Monday, December 27, 2010

Cloud bioinformatics

Personally, the thing I love about cloud computing is never having to ask permission. There's no ops guy or pointy-haired boss between me and the launch-instance button. As lovely as that is, the cloud is also a powerful tool for scientific computing, particularly bioinformatics.

Next-gen sequencing, which can produce gigabytes per day, is one factor pushing bioinformatics into the cloud. Data analysis is now the major bottleneck for sequencing-based experiments. Labs are finding out that generating sequencing data is getting to be cheaper than processing it. According to Dave O’Connor Lab at the University of Wisconsin's Department of Pathology and Laboratory Medicine, "There is a real disconnect between the ability to collect next-generation sequence data (easy) and the ability to analyze it meaningfully (hard)."

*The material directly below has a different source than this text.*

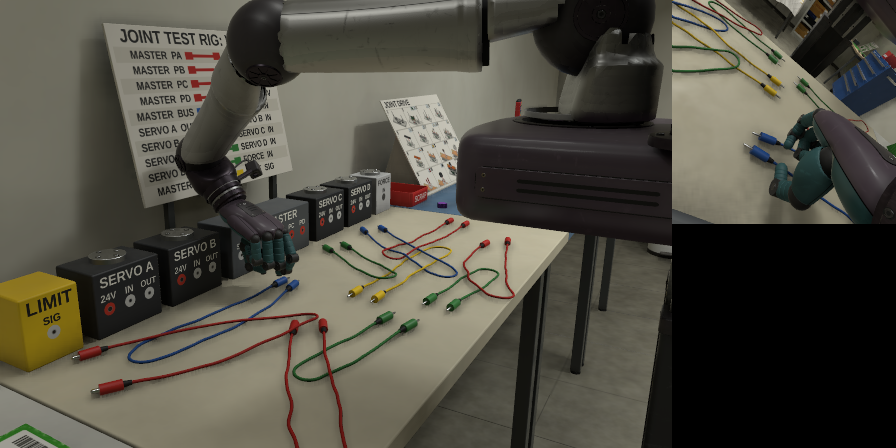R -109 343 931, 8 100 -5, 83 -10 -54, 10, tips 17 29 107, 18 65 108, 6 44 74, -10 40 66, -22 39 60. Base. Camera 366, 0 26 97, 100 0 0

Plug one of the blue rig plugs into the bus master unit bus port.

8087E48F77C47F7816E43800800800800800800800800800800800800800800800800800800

O'Connor's group works with LabKey Software, a Seattle-based bioinformatics software company founded by the Fred Hutchinson Cancer Research Center. LabKey develops open-source data management software for proteomics, flow cytometry, plate-based assay, and HIV vaccine study data, described in a presentation by Lead Developer Adam Rauch. Their technology stack seems to include: Java, Spring, GWT, Lucene and Gauva (aka Google Collections). LabKey integrates with the impressive Galaxy genomics workflow system and the Trans-Proteomic Pipeline (TPP).

A good part of modern biology boils down to mining biological data, with the goal of correlating sequence, transcription or peptides to outputs like function, phenotype or disease. Machine learning and statistical modeling tend toward long-running CPU-intensive jobs that get run intermittently as new data arrives, making them ideal candidates for the cloud.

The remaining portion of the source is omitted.